I learned a lot from it.


Garbage trucks have to visit every edge (street segment) once, not every vertex (intersection) once, correct? Can you use Eulerian Paths?

http://en.m.wikipedia.org/wiki/Eulerian_path

Or is the process to make a non-Eulerian graph Eulerian NP?


Once you have a mixed graph (One-way streets and two-way streets), the problem is known as the Mixed Chinese Postman Problem and is NP.


The Clojure language was introduced with an ant Colony demo by Rich Hickey. He was using it to demonstrate concurrency primitives in Clojure.

You can see screenshots and read code here: http://juliangamble.com/blog/2011/12/28/clojure-gui-demo-of-...


The inventor of the algorithm actually has a really good website with a good overview and history:

http://www.aco-metaheuristic.org/


That's why you may want to get a CS degree... if you are interested in things like this... well, this is just the tip of the iceberg.


For those interested in algorithms and optimizations of paths, check out www.pathery.com/home for an NP complete longest path most vital node puzzle.


Yep, so?


While I think you're getting downvoted due to the brevity (and perhaps attitude) of your comment, in large part I agree with the sentiment.
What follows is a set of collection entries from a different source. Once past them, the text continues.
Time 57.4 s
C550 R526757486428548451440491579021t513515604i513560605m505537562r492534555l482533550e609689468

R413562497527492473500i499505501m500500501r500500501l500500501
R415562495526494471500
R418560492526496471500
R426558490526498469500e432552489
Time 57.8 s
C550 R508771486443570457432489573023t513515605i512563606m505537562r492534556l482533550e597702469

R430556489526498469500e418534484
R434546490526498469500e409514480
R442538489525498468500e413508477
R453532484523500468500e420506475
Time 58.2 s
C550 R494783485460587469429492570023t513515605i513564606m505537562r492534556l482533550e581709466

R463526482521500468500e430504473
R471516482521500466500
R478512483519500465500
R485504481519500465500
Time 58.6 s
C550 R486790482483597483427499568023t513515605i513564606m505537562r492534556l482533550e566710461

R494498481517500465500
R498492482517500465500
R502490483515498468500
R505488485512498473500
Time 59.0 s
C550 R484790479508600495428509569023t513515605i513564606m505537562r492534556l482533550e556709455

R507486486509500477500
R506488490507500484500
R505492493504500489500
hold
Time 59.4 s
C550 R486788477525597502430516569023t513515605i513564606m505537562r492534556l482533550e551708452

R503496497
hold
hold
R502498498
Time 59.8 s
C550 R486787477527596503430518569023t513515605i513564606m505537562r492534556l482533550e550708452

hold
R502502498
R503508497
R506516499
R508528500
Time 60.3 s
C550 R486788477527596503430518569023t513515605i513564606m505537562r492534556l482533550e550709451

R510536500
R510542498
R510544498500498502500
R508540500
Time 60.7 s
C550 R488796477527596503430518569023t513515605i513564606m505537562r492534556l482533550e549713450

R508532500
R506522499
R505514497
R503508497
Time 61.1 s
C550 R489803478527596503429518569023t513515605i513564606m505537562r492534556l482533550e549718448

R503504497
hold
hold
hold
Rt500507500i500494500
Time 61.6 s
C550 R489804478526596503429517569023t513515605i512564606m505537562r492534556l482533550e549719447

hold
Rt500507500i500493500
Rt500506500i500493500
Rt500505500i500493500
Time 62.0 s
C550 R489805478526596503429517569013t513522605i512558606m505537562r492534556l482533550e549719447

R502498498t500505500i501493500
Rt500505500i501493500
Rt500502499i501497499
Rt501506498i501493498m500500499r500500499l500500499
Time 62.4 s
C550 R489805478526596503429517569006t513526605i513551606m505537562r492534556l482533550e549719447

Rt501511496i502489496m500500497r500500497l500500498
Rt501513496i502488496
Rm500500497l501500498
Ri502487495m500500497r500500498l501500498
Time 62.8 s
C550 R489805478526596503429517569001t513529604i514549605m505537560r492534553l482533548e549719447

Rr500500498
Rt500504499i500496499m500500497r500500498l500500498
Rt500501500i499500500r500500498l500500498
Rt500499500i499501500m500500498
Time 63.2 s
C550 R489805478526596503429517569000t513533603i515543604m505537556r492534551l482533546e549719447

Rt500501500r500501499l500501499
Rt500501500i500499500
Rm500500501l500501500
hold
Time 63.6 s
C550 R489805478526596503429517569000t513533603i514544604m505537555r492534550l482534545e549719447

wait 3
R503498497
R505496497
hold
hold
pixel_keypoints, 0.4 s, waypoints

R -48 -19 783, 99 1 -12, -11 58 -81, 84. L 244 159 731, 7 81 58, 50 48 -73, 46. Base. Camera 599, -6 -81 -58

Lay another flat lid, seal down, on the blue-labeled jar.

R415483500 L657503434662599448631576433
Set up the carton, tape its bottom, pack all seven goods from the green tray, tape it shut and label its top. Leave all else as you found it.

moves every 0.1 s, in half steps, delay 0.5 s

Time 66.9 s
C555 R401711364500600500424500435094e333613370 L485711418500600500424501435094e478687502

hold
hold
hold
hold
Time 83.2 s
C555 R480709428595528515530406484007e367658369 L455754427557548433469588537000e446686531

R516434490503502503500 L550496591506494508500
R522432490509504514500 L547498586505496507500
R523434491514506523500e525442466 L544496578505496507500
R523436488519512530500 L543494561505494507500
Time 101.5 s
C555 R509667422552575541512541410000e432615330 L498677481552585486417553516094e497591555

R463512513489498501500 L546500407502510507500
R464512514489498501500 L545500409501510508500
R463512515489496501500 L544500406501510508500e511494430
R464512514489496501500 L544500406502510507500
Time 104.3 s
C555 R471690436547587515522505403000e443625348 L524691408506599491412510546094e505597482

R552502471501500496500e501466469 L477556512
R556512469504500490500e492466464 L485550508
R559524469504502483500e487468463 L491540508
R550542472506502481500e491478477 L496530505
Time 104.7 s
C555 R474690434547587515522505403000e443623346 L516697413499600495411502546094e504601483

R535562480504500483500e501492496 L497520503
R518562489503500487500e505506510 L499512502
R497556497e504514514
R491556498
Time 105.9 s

I've been HN-ing for a year and change, now. The posts that just link to a wikipedia article about a topic that > 90% of the HN crowd is probably familiar with do get a little tiresome.

Check out ( https://hn.algolia.com/?q=wikipedia#!/story/sort_by_date/0/w... ) to see recent wikipedia submissions. Just recently someone linked to the wikipedia article for "Code Golf". At didn't get any upvotes, which is great, but I just don't understand the mindset behind submitting it. I guess easy karma? I don't know.

I'd much rather see content like "Here is my solution to problem X using ant colony optimization". This is the first time I've made a comment like this, because usually I just flag and move on. I guess I just needed to vent a little.


I think a thing that has happened is that the community is actually full of people who have not learned all the fun computer science stuff that people like you and me take for granted, and that's why they're voting it up.

On the one hand, it's frustrating because, damn it, if you don't already know how to play with these concepts then why on earth are you calling yourself a "hacker", but then on the other hand http://xkcd.com/1053/


I definitely agree with you. It's guess it's just difficult with the HN community growing every day, both in population and the diversity of backgrounds.

I think I'll write a little plugin that will hide all wikipedia links and I'll be happy. Maybe something like "hide all wikipedia links unless #comments > N" would work nicely.


The posts that just link to a wikipedia article about a topic that > 90% of the HN crowd is probably familiar with do get a little tiresome.

I bet this is not the case in this case. I can understand the attitude against plain Wikipedia links but at least I learned a new idea because of this link.


Because articles like this (and maybe even code golf) might spark an interesting discussion.


I'd much rather have these articles than yet another 300+ comment thread about the latest tempest in a teacup linkbait drama.